Roger Peng: Building Data Analysis Proofs
When and Where
Speakers
Description
Building Data Analysis Proofs
Data analyses and data analysis plans are often constructed in an imperative manner, where commands representing actions taken on the data are issued in a sequential order, often dictated by the specific structure of the data. The complexity of these commands can vary greatly, from the calculation of simple summary statistics to the fitting of sophisticated statistical models. Although such a construction may be natural for most data analysts, the outputs that are produced, namely the code and the results of running the code, can hide important details about the analyst's premises, expectations, and assumptions about the data. This analysis reasoning, often omitted from the code or comments, can be critical to evaluating the quality of an analysis. We argue that a different kind of construction, a logical construction, offers more useful information for evaluating the quality of a data analysis and for statically illustrating an analyst's reasoning. A formal representation that details the logical construction of a data analysis has the potential for externalizing the thought process of a data analysis for independent examination. In this paper we describe the logical construction of data analysis operations and how it might be applied to some common data analysis tasks.

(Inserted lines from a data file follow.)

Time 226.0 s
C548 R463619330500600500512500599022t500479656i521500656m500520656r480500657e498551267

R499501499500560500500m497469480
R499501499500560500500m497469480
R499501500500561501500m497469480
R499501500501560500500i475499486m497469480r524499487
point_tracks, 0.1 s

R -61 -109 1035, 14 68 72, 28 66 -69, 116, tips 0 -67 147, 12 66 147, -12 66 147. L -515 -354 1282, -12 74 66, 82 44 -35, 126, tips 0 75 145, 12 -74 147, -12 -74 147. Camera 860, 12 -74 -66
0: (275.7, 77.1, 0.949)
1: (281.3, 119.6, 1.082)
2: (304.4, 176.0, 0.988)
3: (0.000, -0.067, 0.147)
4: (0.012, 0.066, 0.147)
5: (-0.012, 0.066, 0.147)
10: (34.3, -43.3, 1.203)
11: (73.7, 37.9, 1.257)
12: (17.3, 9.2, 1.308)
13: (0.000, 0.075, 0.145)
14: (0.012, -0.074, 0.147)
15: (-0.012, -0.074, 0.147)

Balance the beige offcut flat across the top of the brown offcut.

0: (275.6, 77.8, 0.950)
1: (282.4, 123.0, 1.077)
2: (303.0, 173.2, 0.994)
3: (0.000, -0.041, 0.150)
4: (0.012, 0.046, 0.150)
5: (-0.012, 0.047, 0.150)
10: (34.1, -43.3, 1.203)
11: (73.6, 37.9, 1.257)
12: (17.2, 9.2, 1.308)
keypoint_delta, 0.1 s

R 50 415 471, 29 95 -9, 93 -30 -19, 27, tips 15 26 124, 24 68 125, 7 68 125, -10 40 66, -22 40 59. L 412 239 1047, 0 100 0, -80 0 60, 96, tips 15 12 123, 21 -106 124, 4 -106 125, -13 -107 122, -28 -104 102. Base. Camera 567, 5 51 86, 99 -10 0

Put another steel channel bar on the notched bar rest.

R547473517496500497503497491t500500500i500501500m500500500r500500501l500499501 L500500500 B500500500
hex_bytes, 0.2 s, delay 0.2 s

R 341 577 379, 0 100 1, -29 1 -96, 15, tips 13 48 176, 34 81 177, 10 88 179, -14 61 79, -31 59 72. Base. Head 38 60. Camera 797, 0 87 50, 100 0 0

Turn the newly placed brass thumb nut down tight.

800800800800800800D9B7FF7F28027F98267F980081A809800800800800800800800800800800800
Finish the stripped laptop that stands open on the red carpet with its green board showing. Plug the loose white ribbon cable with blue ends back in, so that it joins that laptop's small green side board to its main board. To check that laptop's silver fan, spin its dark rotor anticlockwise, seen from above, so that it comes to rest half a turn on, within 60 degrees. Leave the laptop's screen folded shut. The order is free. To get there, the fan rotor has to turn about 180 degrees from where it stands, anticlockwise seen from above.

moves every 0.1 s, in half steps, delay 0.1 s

BIO: Roger D. Peng is a Professor of Statistics and Data Sciences at the University of Texas at Austin. Previously, he was Professor of Biostatistics at the Johns Hopkins Bloomberg School of Public Health and the Co-Director of the Johns Hopkins Data Science Lab. He is the author of the popular book R Programming for Data Science and 10 other books on data science and statistics. Roger is a Fellow of the American Statistical Association and is the recipient of the Mortimer Spiegelman Award from the American Public Health Association, which honors a statistician who has made outstanding contributions to public health. Roger received a PhD in Statistics from the University of California, Los Angeles. His current research focuses on building analytic design theory for improving the quality of data analyses and on the development of statistical methods for addressing environmental health problems.